乔沅立马抓住鸣沙的手,放到了嫁衣之上,“你看,这嫁衣又不是纸糊的,哪是你摸摸就能摸坏的,何况这嫁衣本就是送你了,你就是把它劈了挂在你的弯刀上那也使得……”
乔沅自顾自地说着,却不见鸣沙有所回应,不经意间看了鸣沙一眼,却见她两眼之中闪着泪光。
“鸣沙……”乔沅不安地唤了一声,鸣沙眼里的泪瞬间滑落下来。
乔沅从未见过鸣沙落泪,见她这样突然有些慌了,手忙脚乱地找了帕子给她擦泪,小心翼翼地问道:“鸣沙你怎么了?”
鸣沙抢过她手里的帕子,胡乱在脸上抹了一抹,“老娘活了二三十年都没哭过,今天在你面前掉眼泪了,真是丢脸丢大发了。”
“你莫不是不想嫁给赤天那家伙,想悔婚了,没关系只要你一句话,赤天就是杀到我面前,也抢不走你!”

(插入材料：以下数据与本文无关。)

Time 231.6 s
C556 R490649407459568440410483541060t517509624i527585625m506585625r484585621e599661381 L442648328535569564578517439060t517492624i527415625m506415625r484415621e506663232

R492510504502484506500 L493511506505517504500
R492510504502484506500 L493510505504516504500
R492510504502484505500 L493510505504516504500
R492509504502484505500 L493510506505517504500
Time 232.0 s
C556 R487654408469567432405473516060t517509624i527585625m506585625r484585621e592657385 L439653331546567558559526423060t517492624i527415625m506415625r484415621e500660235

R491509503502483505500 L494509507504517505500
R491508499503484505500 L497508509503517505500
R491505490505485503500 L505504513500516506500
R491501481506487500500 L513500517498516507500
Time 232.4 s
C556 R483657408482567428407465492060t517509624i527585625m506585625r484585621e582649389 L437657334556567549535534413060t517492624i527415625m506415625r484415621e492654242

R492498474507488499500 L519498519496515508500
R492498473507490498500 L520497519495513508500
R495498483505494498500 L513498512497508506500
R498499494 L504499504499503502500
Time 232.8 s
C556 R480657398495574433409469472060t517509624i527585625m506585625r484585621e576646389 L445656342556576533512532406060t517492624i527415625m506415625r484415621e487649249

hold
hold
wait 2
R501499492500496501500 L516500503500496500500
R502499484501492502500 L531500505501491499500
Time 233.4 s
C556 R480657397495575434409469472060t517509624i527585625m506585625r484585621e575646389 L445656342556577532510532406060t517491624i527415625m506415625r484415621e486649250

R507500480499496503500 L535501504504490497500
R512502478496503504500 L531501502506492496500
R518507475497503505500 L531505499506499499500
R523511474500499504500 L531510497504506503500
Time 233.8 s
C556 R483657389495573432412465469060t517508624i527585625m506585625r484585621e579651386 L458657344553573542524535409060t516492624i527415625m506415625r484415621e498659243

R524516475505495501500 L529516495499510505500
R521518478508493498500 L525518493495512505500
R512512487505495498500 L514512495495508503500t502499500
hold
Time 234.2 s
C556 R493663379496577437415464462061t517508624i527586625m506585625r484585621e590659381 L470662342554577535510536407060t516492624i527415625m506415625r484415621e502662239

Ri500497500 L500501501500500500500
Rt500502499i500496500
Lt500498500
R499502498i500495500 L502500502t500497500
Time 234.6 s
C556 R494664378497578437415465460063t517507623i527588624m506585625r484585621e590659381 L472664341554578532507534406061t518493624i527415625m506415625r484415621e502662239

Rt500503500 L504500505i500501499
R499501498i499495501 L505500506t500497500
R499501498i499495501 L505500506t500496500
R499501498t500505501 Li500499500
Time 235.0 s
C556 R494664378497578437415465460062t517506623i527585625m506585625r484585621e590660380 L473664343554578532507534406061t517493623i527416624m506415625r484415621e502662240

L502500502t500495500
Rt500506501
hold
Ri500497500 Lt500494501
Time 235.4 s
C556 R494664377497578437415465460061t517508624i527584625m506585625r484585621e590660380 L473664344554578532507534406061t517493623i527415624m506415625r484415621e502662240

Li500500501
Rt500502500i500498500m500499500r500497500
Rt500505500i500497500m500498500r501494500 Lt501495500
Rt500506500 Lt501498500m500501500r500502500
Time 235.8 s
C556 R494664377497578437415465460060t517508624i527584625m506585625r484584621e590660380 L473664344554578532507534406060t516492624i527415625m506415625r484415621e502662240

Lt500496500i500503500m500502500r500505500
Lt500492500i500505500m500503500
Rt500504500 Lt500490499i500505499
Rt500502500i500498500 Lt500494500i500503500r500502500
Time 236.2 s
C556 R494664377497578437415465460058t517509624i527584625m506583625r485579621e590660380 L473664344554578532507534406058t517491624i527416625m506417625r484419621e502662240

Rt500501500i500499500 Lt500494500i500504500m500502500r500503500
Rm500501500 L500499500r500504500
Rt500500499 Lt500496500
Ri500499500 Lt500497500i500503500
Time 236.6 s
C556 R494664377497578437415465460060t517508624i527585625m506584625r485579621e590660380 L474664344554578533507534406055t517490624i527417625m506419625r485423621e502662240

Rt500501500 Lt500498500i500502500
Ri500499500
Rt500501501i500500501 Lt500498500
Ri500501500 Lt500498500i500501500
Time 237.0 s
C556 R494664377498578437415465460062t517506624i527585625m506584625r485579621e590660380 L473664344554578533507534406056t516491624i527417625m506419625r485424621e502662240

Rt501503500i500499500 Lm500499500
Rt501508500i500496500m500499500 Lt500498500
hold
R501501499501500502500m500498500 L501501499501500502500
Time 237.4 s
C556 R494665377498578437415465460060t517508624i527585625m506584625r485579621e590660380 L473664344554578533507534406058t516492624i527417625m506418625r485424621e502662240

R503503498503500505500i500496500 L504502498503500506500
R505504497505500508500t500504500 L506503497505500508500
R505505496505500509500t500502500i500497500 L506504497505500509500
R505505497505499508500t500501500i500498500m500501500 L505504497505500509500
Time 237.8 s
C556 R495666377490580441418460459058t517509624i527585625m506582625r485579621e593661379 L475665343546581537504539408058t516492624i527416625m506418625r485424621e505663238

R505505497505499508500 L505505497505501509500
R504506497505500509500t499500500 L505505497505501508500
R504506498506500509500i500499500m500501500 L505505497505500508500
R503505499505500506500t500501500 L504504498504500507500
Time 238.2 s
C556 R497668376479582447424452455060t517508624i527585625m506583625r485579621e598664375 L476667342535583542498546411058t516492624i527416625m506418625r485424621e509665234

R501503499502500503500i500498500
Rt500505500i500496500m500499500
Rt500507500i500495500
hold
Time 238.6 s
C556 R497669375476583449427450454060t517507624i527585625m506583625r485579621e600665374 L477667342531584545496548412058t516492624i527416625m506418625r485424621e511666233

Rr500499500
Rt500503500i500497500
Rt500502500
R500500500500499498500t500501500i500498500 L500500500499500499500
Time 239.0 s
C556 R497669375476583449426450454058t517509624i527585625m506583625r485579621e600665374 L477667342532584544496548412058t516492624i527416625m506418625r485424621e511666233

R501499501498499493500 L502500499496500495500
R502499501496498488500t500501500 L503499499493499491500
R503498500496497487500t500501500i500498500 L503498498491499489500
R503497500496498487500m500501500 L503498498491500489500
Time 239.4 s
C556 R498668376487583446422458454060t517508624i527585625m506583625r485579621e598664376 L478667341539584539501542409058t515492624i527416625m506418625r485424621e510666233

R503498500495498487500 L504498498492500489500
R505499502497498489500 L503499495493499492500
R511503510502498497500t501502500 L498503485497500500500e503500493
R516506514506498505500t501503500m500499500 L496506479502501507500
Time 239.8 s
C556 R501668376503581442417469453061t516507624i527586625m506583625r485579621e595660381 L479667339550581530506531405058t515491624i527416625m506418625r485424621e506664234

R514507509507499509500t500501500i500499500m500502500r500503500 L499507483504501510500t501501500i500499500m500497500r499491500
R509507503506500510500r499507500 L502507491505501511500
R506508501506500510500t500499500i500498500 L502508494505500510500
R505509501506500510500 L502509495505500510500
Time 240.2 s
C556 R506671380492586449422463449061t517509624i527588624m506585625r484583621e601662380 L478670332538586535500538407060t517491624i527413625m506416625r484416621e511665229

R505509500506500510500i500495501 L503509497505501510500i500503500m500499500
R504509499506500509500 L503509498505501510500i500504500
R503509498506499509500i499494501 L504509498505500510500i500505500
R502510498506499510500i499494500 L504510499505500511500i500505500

鸣沙“噗嗤”一声笑了出来,又哭又笑地说道:“你说你跟赤天是什么前世的冤家,我怎么会不想嫁他呢,我从小就想嫁他的。“
“你们从小就认识?”乔沅有点惊讶,她只当二人只是旧相识,不成想是青梅竹马的缘分。
鸣沙点点头,“我也是矛回部落的人,赤天是首领的孩子,部落中的孩子都喜欢围着他转,但我偏偏瞧不上他,个子瘦小不说,力气还没有我大,可他却总说他以后一定会长得又高又壮,一辈子都好好地保护我。”
乔沅问道:“那你后来怎么会……”
鸣沙苦笑,“十几岁的时候,我们偷偷定了终生,但在他向老首领表明心意之前,我爹娘就得了腐病离开人世,虽然整个部落自上而下都很照顾我,但我知道我是一个孤女,是没有资格成为首领妻子的……”
她起身走到窗边,继续说道:“赤天他愿为了我反抗老首领,甚至愿意与我私奔,但我却不愿意,赤天他英勇善战又深得人心,矛回部落需要他,我不能为了一己之私让矛回失去一位出色的首领,我便离开了。”
“唉,你们俩真是造化弄人,”乔沅一时有些感慨,转念一想又重新高兴起来,“还好兜兜转转你们还能再续前缘!”
鸣沙点点头,露出少见的温柔笑容,“乔沅,接下来我要说的话有点肉麻,我是不会再说第二次的,谢谢你,把我当成家人一般让我在苦水村出嫁,我爹娘如果知道了,心中一定十分安慰。”